Monday 9 September 2013

On Horizons: The Junk View



 My brother has embarked on an operation that reaches most people sooner or later; he’s helping with the dismantling and sale of his late mother-in-law’s Boston house. They’ve allotted the clearance task a week. It can be done faster than this. I remember when he and I cleared out our mother’s apartment in one weekend. That was pretty drastic, too.
            My brother remarks that the biggest job will be clearing off the horizontal surfaces. “The horizontal surfaces are full of junk. Clutter all over. The junk on the horizontal surfaces is the stuff you want to look at all the time: photos, souvenirs, collections. It’s going to be painful because of the memories.” He points out that it won’t take long to clear out the closets: “Some things may be worth something and can be sold — we wouldn’t trust her sister, she’d just throw it all in the bin — but every cupboard, shelf and box is crammed to the top with junk; it’s going to take a week to get rid of it all.”
            I recall that in our mother’s apartment there were a lot of books, which were taken to the local library, and that brings me to my job at the Carmelite Library where my boss, Philip, collects libraries. Specifically, deceased estates may show forth magnificent volumes under threat from anxious lawyers and uninvolved heirs who threaten the tip to substantial and often valuable collections. (We don’t know how many of the dresses in the Boston closet may be designer items, a pity to destroy). But this, of course, leads to the problem of insufficient space to house all the library’s new treasures.
            I look around my house at my own books, pictures, photographs and dear possessions, and I feel sad at their eventual fate.
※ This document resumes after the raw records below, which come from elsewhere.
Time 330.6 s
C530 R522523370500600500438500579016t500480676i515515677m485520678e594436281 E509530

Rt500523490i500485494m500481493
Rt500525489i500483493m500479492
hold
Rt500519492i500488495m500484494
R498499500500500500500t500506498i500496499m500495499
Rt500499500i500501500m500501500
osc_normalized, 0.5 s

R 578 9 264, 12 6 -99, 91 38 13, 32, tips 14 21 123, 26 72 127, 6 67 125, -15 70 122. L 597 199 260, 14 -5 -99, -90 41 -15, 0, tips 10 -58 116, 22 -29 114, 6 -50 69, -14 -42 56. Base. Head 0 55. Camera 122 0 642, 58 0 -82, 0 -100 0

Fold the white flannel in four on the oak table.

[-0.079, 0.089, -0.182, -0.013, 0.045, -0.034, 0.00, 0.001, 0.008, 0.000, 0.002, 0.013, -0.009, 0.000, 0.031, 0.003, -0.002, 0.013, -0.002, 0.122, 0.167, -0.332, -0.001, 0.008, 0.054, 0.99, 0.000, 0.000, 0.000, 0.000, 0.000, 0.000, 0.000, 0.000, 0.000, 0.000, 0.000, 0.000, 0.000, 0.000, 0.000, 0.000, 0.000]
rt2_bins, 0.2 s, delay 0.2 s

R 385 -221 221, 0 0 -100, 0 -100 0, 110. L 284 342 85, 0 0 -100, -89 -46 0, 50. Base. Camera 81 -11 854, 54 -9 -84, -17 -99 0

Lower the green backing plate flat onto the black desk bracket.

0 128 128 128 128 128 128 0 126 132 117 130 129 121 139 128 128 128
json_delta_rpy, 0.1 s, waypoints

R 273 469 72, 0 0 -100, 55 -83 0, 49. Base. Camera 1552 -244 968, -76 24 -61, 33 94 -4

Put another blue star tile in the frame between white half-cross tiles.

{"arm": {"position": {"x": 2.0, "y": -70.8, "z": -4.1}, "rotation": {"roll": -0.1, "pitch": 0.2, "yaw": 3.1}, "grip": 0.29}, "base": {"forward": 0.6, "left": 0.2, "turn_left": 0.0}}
Things on the horizon point to a future destination: the junk on the horizontal surfaces is the clutter of the memories, loves, desires, and joys of your life. These objects are part of the unique you that ceases to be in the world. One hopes for a gentle hand to have some consideration, but the horizon lies at a distance, a distance from all we have valued, as we move into the past: a different world.

Sunday 1 September 2013

On Haste: Travelling the Road



Travelling down Punt Road on the way to work I heard the screams of an ambulance, and was luckily able to pull out of the far right lane to let it pass, its lights flashing fiercely. But it didn’t get far. Five or six vehicles shifted out of its way, but then it was blocked in on three sides by chunks of traffic, that was stopped at lights and unable to find spaces to allow it through. As the lights changed it would gain a little, only to be halted again a few cars later on.
            Was it going to or coming from an accident? By the time I reached the top of the hill at South Yarra I could see it below, still hindered, apparently heading for the hospital. Its back windows had been painted with an appeal for the paramedics’ pay rise, and I noticed that several times under our stop-go regime the opposite side of the street held no oncoming traffic, but the ambulance never was tempted to cross the double line.
            What is haste? How frustrating it must be, in a life or death situation, to be held up by road rules, and the frailty, bewilderment, and inflexibility of the general public behind the wheel of a car. Nothing seems to be happening fast enough.
            Slowness, it’s said, comes from God, and haste from the devil. Would taking the time to think have allowed some of this traffic to move aside, like a shoal of fish — even into a side street or a driveway — to make a way for this ambulance? Or was the lack of a collective mind and its values the holdup? Speed is a resource of time, but the scarce resource here was space.
            Both space and time belong to God: we only think we count them and allot them. Your resources are not your resources, although there are more of them than you may suppose. Sometimes they could well be combined with others to make a more godly path for those in need to travel.